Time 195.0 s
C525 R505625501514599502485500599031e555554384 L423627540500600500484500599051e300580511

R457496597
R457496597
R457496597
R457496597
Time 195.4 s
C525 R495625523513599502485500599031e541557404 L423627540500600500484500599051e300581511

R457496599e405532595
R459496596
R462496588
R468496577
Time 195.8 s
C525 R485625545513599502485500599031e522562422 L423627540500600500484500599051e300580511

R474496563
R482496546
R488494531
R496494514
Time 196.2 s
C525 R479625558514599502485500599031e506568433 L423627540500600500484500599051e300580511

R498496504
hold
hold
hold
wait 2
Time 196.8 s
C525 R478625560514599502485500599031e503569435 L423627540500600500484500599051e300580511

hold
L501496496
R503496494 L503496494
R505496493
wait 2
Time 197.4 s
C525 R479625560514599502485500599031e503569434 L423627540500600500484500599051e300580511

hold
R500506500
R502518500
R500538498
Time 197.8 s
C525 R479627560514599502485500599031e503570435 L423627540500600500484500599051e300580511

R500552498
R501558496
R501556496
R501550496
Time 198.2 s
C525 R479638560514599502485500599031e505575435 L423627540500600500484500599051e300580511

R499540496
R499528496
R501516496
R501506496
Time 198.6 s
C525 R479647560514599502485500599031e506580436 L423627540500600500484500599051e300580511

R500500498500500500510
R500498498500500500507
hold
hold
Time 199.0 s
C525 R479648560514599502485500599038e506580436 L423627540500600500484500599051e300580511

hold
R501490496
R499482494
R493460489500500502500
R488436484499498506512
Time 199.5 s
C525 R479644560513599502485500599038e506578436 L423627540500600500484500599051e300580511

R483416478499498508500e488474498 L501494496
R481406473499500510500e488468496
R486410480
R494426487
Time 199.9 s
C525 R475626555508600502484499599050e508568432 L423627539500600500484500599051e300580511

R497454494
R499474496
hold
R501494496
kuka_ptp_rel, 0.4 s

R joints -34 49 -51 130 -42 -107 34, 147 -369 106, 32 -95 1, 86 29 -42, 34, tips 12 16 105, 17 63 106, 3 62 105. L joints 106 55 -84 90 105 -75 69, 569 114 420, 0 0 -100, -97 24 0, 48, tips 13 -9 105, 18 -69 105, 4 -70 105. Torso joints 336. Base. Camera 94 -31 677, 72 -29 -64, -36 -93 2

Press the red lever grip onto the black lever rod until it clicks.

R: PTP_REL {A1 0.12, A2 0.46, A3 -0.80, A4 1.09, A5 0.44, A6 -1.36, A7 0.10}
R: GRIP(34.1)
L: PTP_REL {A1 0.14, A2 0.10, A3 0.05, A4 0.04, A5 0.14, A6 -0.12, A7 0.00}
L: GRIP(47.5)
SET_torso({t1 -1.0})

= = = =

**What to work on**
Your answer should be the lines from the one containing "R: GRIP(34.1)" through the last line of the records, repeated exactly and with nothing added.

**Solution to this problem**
R: GRIP(34.1)
L: PTP_REL {A1 0.14, A2 0.10, A3 0.05, A4 0.04, A5 0.14, A6 -0.12, A7 0.00}
L: GRIP(47.5)
SET_torso({t1 -1.0})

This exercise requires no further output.